Yesterday was Divine Mercy Sunday in the Catholic Church. What a beautiful devotion this is to the Mercy of God!
In Sunday's gospel reading, we find the story of doubting Thomas. In God's Mercy, He allowed Thomas the apostle to doubt what the other disciples said so that by seeing, we may also come to faith in the Risen Lord.
On the evening of that first day of the week,
when the doors were locked, where the disciples were,
for fear of the Jews,
Jesus came and stood in their midst
and said to them, “Peace be with you.”
When he had said this, he showed them his hands and his side.
The disciples rejoiced when they saw the Lord.
Jesus said to them again, “Peace be with you.
As the Father has sent me, so I send you.”
And when he had said this, he breathed on them and said to them,
“Receive the Holy Spirit.
Whose sins you forgive are forgiven them,
and whose sins you retain are retained.”
Thomas, called Didymus, one of the Twelve,
was not with them when Jesus came.
So the other disciples said to him, “We have seen the Lord.”
But he said to them,
“Unless I see the mark of the nails in his hands
and put my finger into the nailmarks
and put my hand into his side, I will not believe.”
Now a week later his disciples were again inside
and Thomas was with them.
Jesus came, although the doors were locked,
and stood in their midst and said, “Peace be with you.”
Then he said to Thomas, “Put your finger here and see my hands,
and bring your hand and put it into my side,
and do not be unbelieving, but believe.”
Thomas answered and said to him, “My Lord and my God!”
Jesus said to him, “Have you come to believe because you have seen me?

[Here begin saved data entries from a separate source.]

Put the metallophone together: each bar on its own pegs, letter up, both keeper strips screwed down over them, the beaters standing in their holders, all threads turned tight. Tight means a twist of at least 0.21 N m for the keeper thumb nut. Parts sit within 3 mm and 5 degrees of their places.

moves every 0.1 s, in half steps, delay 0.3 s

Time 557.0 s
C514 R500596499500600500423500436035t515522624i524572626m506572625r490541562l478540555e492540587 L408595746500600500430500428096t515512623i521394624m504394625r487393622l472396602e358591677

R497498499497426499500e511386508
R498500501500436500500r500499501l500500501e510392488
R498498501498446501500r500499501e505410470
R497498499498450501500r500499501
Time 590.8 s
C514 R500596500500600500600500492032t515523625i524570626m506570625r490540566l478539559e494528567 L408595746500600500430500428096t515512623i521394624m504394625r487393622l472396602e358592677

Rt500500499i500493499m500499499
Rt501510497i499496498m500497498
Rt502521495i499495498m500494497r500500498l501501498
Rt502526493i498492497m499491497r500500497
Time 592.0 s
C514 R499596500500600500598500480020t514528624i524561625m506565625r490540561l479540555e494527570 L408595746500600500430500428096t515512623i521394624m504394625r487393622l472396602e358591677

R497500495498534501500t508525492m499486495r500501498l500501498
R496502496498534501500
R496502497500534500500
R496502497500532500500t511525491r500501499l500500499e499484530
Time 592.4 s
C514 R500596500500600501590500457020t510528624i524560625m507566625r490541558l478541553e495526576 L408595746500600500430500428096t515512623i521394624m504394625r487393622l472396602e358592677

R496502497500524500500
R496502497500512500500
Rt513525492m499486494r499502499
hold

Blessed are those who have not seen and have believed.”
Now Jesus did many other signs in the presence of his disciples
that are not written in this book.
But these are written that you may come to believe
that Jesus is the Christ, the Son of God,
and that through this belief you may have life in his name." ~ John 20:19-31
We must believe whole-heartedly with the same new found faith of Thomas. It is a faith based on Truth - a Truth that brings us freedom. But when freedom becomes the all in all, our own moral judgment has no guide and we are lost. Pope John Paul II says it this way in his encyclical "Splendor of Truth",
"Certain currents of modern thought have gone so far as to exalt freedom to such an extent that it becomes an absolute, which would then be the source of values . . .But in this way the inescapable claims of truth disappear, yielding their place to a criterion of sincerity, authenticity and 'being at peace with oneself', so much so that some have come to adopt a radically subjectivistic conception of moral judgment."
Pope Benedict XVI puts it more simply,
"We are building a dictatorship of relativism that does not recognize anything as definitive and whose ultimate goal consists solely of one’s own ego and desires." ~ Pope Benedict XVI
Right now, we are living in a world torn asunder by the tyranny of relativism. It's. o.k. I'm o.k. You're o.k. Everything is o.k. Freedom has become license and truth, the moral compass, is lost. We must pray for God's Mercy now more than ever.
We did not get her over night. It will be hard work to return to the freedom to choose - not what we want - but what is right and good. Relativism has for a long time been marketed as freedom but it is only an old form of slavery - the license to do as you wish. Only the Truth will truly set us free. The Truth is: God is supreme and has revealed Himself completely in His Son Who has risen from the dead. "My Lord and my God!" Thomas says. Let this also be our Declaration of Independence.
For the sake of His sorrowful passion, have mercy on us and on the whole world!